For more information on tests used to diagnose cancer, see our Recommended Websites, Diagnostic Tests section.

Types and Stages


  • Adenocarcinoma
    • Adenocarcinoma is the most common type of small intestine cancer.
    • It starts in the glandular cells in the lining of the small intestine.
  • Lymphoma
    • 14% of small bowel tumours are lymphomas.
    • Most are non-Hodgkin's lymphomas.
  • Carcinoid tumours
    • Carcinoid tumours are slow-growing cancers that grow in hormone-producing (endocrine) cells in the lining of the intestine.
    • These tumours account for 30% of small bowel malignancies.
  • Gastrointestinal Stromal Tumour (GIST)
    • 85% of tumours formerly called leiomyosarcomas are now known to be GISTs. GISTs start in cells that are part of the autonomic nervous system in the wall of the intestine. About 50 people are diagnosed with GIST in BC per year. Some GISTs are benign.
  • Sarcoma
    • Sarcomas are slow-growing tumours that account for 11% of small bowel cancers.
    • Types of sarcomas include:
      • liposarcomas – start in the fat cells
      • angiosarcomas – start in the blood vessels
      • neurofibrosarcomas – start in the nerves
      • leiomyosarcomas - start in the smooth muscles of the small intestine

Staging describes the extent of a cancer. The TNM classification system is used as the standard around the world. In general, a lower number in each category means a better prognosis. The stage of the cancer is used to plan the treatment. 

  • T describes the site and size of the main tumour (primary)
  • N describes involvement of lymph nodes
  • M relates to whether the cancer has spread (presence or absence of distant metastases)
  • Stage 0
    In situ disease only. The cancer has not spread through the inner layers of the small intestine. 
  • Stage I 
    The cancer has grown through the inner layers of the small intestine, but has not spread into nearby tissue or lymph nodes. 
  • Stage II 
    The cancer has spread through the wall of the small intestine, but has not spread to the nearby lymph nodes. 
  • Stage III 
    The cancer has spread to lymph nodes, but it has not spread to other parts of the body. 
  • Stage IV
    The cancer has spread to other parts of the body.

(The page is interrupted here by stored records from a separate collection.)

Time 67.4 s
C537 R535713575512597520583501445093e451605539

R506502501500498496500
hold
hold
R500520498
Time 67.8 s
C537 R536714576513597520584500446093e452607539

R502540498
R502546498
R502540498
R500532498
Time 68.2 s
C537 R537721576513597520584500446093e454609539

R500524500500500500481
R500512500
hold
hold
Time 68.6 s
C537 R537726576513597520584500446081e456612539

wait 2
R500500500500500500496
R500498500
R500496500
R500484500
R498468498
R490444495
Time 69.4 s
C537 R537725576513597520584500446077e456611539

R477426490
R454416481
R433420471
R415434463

Cancer therapies can be highly individualized – your treatment may differ from what is described below. 


  • Adenocarcinomas are usually treated by surgery.
  • If the tumour cannot be removed, surgery may be done to bypass an obstruction or relieve bleeding.
  • Chemotherapy is only recommended for a tumour that cannot be surgically removed or for cancer that has spread.

Lymphoma (see also information about Lymphomas)

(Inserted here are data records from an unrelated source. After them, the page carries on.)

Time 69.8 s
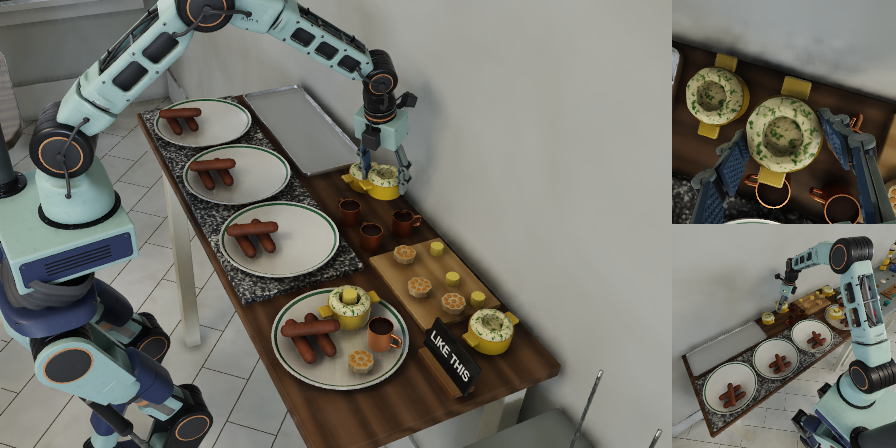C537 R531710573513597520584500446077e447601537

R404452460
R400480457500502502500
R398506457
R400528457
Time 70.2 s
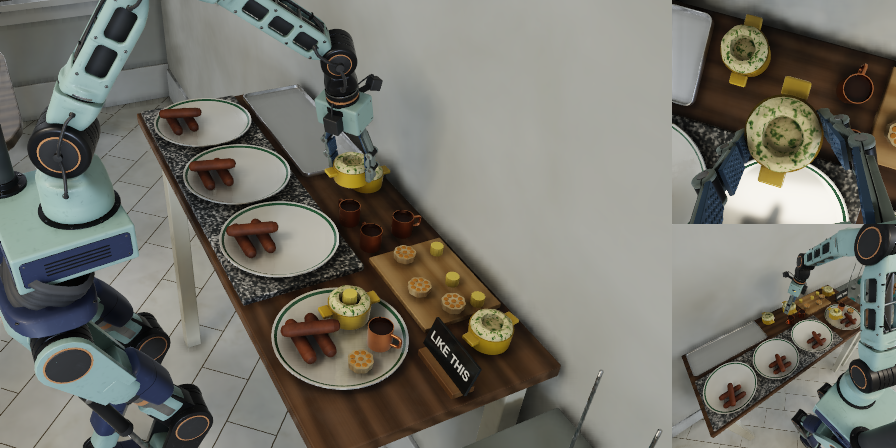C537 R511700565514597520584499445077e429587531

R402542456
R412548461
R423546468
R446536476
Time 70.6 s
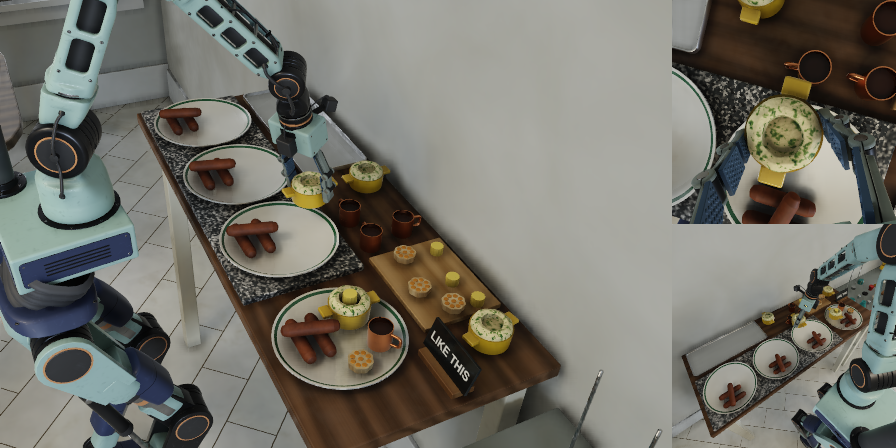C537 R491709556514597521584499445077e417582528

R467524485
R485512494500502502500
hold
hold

  • Surgery of small intestine lymphoma is not recommended, unless necessary for a definite diagnosis or to control the complications of bleeding or perforation.
  • Lymphomas are usually treated by radiation and/or combination chemotherapy.

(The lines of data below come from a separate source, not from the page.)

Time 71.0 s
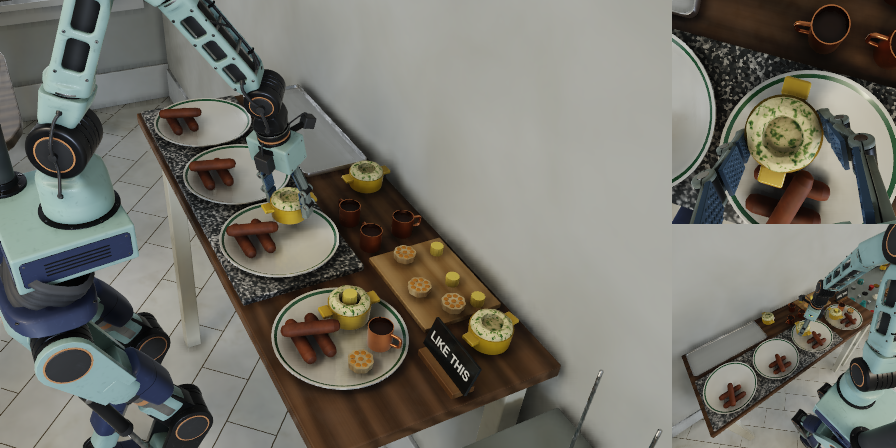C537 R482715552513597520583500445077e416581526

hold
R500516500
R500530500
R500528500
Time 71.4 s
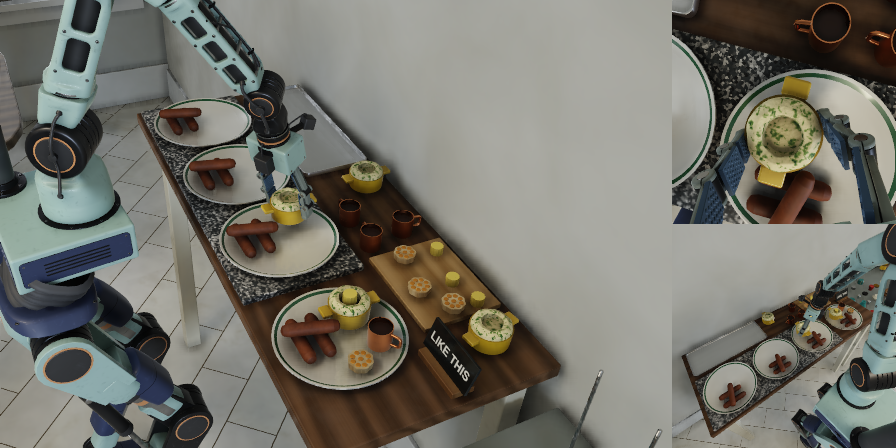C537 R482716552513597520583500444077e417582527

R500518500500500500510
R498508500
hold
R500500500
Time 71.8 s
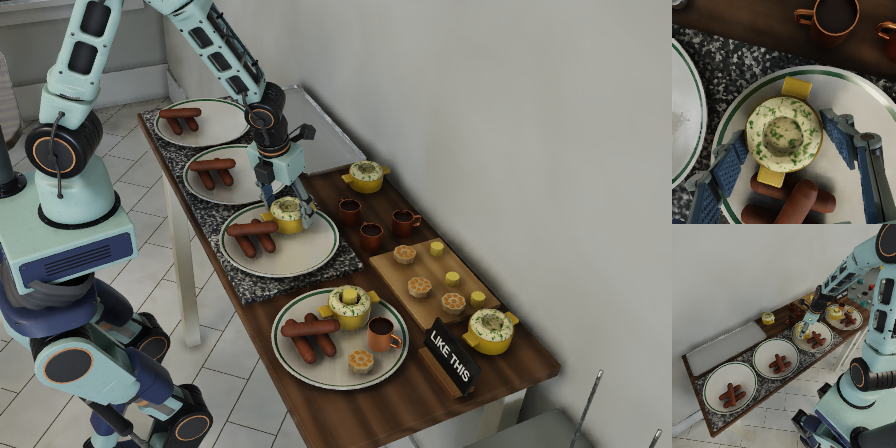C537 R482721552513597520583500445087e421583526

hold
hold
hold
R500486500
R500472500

  • Surgery offers the best chance of cure.
  • Some patients with large tumours may undergo surgery to reduce the tumour, plus chemotherapy.
  • Drugs may be given to relieve the side effects of the excessive hormones produced by the tumour.

Sarcoma and GIST (see also information about Sarcomas)

  • Sarcomas and gastrointestinal stromal tumours should be referred to BC Cancer for management. Sarcomas are usually treated by surgery. If the tumour cannot be removed, surgery may be done to bypass an obstruction or relieve bleeding. When tumours cannot be removed surgically, radiation therapy may be helpful to control bleeding or pain.

Follow-up after Treatment

  • Guidelines for follow-up after treatment are covered on our website.
  • You will be returned to the care of your family doctor or specialist for regular follow-up. If you do not have a family doctor, please discuss this with your BC Cancer oncologist or nurse.
  • Follow-up testing is based on your type of cancer and your individual circumstances.
  • Life after Cancer focuses on the issues that cancer survivors can face.